Recitation 1+2: linear regression and polynomial features

In [4]:
import numpy as np
import matplotlib.pyplot as plt



x = np.linspace(0,1,10)

beta0 = 1
beta1 = 1

beta = np.asarray([beta0, beta1])

t = beta0 + beta1*x
tnoisy = beta0 + beta1*x + np.random.normal(0,.1, len(x))

plt.scatter(x, tnoisy, c='r')
plt.plot(x, t)

plt.show()
In [5]:
maxIter = 1000


N= len(x)


# sum_{i=1}^N (t_i - (beta0 + beta1 x_1 ))^2 

# X_tilde [x_1tilde, x2_tilde, ...]
# xi_tilde = [1, x]

X_tilde = np.hstack((np.ones((len(x),1)) , x.reshape(-1,1)))

eta = .01
currentIter = 0

learned_beta = np.random.normal(0,1,(2,))

while currentIter < maxIter:
    
    gradient_beta0 = 2/N * np.sum(tnoisy - np.dot(X_tilde,learned_beta))*(-1)
    gradient_beta1 = 2/N * np.sum(np.multiply(\
                        tnoisy - np.dot(X_tilde,learned_beta),-x))
    
    grad = np.asarray([gradient_beta0, gradient_beta1])
    
    learned_beta = learned_beta - eta*grad
    
    currentIter+=1
    
In [6]:
x_prediction = np.linspace(0,1,100)

xprediction_tilde = np.hstack((np.ones((len(x_prediction),1)), \
                    x_prediction.reshape(-1,1)))

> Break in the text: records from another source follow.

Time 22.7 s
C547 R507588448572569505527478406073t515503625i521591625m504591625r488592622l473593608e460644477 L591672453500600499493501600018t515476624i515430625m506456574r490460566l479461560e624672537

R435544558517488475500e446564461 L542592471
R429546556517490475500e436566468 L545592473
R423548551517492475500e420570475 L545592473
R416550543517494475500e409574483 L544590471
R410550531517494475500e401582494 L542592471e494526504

prediction = np.dot(xprediction_tilde, learned_beta)

plt.scatter(x, tnoisy, c='r')
plt.plot(x, t)
plt.plot(x_prediction, prediction, c='g')
plt.show()
In [33]:
a = np.ones((2,))
print(a)
np.shape(a)
b = a.reshape(-1,1)
print(b)
print(np.shape(b))
[1. 1.]
[[1.]
 [1.]]
(2, 1)
In [38]:
from sklearn.linear_model import LinearRegression

reg = LinearRegression()
reg.fit(x.reshape(-1,1), tnoisy.reshape(-1,1))

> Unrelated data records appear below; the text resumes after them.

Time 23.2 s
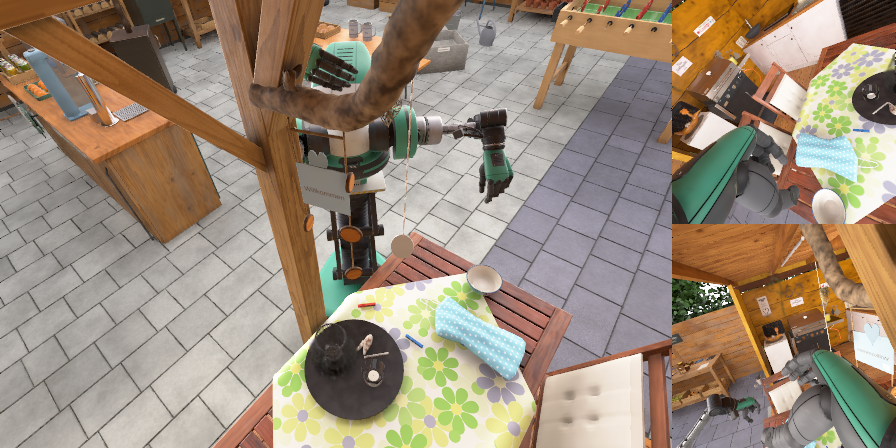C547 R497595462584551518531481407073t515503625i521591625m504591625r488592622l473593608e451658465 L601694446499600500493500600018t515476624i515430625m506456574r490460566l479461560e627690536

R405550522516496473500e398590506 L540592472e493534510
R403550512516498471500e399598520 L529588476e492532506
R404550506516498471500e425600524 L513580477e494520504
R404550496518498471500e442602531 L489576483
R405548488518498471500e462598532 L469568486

xprediction = np.linspace(0,1,100)

# estimate prediction from our model on the new set of points 
prediction = reg.predict(xprediction.reshape(-1,1))

plt.scatter(x, tnoisy, c='r')
plt.plot(x, t)
plt.plot(xprediction,prediction, c='g')
plt.show()
In [45]:
x = np.linspace(-2,1,10)

t = .1 + x + x**2

tnoisy = .1 + x + x**2 + np.random.normal(0,.1,(len(x),))

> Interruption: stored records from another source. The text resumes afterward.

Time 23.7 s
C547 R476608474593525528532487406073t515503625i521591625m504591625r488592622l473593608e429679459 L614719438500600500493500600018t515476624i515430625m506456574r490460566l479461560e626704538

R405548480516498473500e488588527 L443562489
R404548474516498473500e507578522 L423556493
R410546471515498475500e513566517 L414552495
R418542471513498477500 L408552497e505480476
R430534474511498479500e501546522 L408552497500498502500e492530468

plt.scatter(x, tnoisy, c='r')
plt.plot(x, t)
plt.show()
In [49]:
#1, x, x**2 = (1,x1, x2)

# h_beta = beta0 + beta1*x1 + beta2*x2 = beta0 beta1*x + beta2 * x**2

from sklearn.preprocessing import PolynomialFeatures

my_poly = PolynomialFeatures(2)

Xtilde = my_poly.fit_transform(x.reshape(-1,1))

print(Xtilde)

# each row of the Xtilde matrix is one feature vector xtilde^{(i)}
[[ 1.         -2.          4.        ]
 [ 1.         -1.66666667  2.77777778]
 [ 1.         -1.33333333  1.77777778]
 [ 1.         -1.          1.        ]
 [ 1.         -0.66666667  0.44444444]
 [ 1.         -0.33333333  0.11111111]
 [ 1.          0.          0.        ]
 [ 1.          0.33333333  0.11111111]
 [ 1.          0.66666667  0.44444444]
 [ 1.          1.          1.        ]]
In [52]:
from sklearn.linear_model import LinearRegression

reg = LinearRegression()
reg.fit(Xtilde, tnoisy.reshape(-1,1))

xprediction = np.linspace(-2,1,100)

Xtildeprediction = my_poly.fit_transform(xprediction.reshape(-1,1))

#print(Xtildeprediction)
In [53]:
# estimate prediction from our model on the new set of points 
prediction = reg.predict(Xtildeprediction)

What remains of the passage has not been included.